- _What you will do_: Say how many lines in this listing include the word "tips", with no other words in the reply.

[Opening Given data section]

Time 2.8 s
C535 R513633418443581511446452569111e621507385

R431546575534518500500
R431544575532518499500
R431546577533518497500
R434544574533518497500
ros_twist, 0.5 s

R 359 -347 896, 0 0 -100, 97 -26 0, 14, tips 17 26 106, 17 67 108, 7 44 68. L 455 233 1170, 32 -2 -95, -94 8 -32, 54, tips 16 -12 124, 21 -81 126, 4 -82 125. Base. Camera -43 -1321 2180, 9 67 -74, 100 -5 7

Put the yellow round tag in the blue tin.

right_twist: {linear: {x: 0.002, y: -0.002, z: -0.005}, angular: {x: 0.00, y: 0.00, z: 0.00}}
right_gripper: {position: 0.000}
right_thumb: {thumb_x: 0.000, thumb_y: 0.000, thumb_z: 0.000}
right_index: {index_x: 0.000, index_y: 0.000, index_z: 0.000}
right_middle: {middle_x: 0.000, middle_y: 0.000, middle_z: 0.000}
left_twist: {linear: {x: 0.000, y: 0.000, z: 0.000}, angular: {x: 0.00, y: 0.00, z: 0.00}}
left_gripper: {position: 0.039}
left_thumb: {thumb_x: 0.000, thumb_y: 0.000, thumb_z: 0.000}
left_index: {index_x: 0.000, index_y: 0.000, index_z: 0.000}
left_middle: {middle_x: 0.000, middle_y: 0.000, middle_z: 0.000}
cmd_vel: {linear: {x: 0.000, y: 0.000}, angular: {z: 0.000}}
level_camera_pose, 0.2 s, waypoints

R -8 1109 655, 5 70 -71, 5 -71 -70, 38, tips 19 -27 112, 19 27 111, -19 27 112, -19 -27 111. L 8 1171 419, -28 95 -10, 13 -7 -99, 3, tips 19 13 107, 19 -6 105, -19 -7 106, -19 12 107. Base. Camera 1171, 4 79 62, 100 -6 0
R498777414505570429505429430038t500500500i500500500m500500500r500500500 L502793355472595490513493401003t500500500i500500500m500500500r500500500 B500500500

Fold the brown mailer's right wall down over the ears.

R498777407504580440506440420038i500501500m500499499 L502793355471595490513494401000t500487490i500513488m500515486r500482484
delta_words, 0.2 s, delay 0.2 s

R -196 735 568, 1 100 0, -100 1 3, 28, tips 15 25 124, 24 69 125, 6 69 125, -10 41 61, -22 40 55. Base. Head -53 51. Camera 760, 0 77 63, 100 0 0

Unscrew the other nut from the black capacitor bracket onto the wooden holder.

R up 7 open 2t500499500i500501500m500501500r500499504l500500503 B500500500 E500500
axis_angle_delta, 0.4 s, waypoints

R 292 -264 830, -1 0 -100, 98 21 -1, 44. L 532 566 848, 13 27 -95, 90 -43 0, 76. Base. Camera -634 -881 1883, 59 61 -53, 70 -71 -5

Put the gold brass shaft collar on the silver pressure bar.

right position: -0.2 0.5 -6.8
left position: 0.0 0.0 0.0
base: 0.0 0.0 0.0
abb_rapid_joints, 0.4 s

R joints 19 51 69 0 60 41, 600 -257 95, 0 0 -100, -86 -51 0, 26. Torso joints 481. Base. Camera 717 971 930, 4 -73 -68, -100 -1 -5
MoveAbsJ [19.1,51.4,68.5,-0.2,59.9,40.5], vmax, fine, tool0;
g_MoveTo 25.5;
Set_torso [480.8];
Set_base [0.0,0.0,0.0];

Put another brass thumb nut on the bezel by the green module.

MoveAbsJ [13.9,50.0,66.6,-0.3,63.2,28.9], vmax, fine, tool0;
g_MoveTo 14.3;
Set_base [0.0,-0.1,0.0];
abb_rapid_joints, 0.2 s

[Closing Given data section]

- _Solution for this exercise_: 3